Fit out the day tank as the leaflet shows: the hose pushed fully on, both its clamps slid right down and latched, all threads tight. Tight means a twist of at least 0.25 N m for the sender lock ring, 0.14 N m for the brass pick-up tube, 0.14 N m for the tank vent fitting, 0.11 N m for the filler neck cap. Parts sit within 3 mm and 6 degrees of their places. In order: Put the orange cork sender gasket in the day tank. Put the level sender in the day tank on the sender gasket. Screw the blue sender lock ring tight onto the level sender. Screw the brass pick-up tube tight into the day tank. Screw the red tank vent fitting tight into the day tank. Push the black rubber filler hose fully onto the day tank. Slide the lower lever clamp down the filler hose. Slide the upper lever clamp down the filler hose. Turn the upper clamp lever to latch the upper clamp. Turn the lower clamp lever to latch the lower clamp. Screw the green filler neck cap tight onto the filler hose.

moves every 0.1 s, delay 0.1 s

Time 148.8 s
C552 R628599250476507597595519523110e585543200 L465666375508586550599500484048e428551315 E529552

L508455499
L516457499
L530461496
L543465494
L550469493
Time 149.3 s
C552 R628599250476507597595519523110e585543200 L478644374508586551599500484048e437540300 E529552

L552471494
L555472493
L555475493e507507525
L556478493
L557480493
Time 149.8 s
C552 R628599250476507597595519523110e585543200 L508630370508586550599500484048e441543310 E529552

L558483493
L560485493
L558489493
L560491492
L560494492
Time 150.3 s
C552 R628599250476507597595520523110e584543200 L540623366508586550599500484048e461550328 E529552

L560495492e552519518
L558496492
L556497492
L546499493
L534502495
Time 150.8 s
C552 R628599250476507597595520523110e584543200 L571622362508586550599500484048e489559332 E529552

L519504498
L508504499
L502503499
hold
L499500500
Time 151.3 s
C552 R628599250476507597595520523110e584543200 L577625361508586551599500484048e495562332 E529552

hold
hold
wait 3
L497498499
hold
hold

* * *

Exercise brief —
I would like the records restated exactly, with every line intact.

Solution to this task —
Fit out the day tank as the leaflet shows: the hose pushed fully on, both its clamps slid right down and latched, all threads tight. Tight means a twist of at least 0.25 N m for the sender lock ring, 0.14 N m for the brass pick-up tube, 0.14 N m for the tank vent fitting, 0.11 N m for the filler neck cap. Parts sit within 3 mm and 6 degrees of their places. In order: Put the orange cork sender gasket in the day tank. Put the level sender in the day tank on the sender gasket. Screw the blue sender lock ring tight onto the level sender. Screw the brass pick-up tube tight into the day tank. Screw the red tank vent fitting tight into the day tank. Push the black rubber filler hose fully onto the day tank. Slide the lower lever clamp down the filler hose. Slide the upper lever clamp down the filler hose. Turn the upper clamp lever to latch the upper clamp. Turn the lower clamp lever to latch the lower clamp. Screw the green filler neck cap tight onto the filler hose.

moves every 0.1 s, delay 0.1 s

Time 148.8 s
C552 R628599250476507597595519523110e585543200 L465666375508586550599500484048e428551315 E529552

L508455499
L516457499
L530461496
L543465494
L550469493
Time 149.3 s
C552 R628599250476507597595519523110e585543200 L478644374508586551599500484048e437540300 E529552

L552471494
L555472493
L555475493e507507525
L556478493
L557480493
Time 149.8 s
C552 R628599250476507597595519523110e585543200 L508630370508586550599500484048e441543310 E529552

L558483493
L560485493
L558489493
L560491492
L560494492
Time 150.3 s
C552 R628599250476507597595520523110e584543200 L540623366508586550599500484048e461550328 E529552

L560495492e552519518
L558496492
L556497492
L546499493
L534502495
Time 150.8 s
C552 R628599250476507597595520523110e584543200 L571622362508586550599500484048e489559332 E529552

L519504498
L508504499
L502503499
hold
L499500500
Time 151.3 s
C552 R628599250476507597595520523110e584543200 L577625361508586551599500484048e495562332 E529552

hold
hold
wait 3
L497498499
hold
hold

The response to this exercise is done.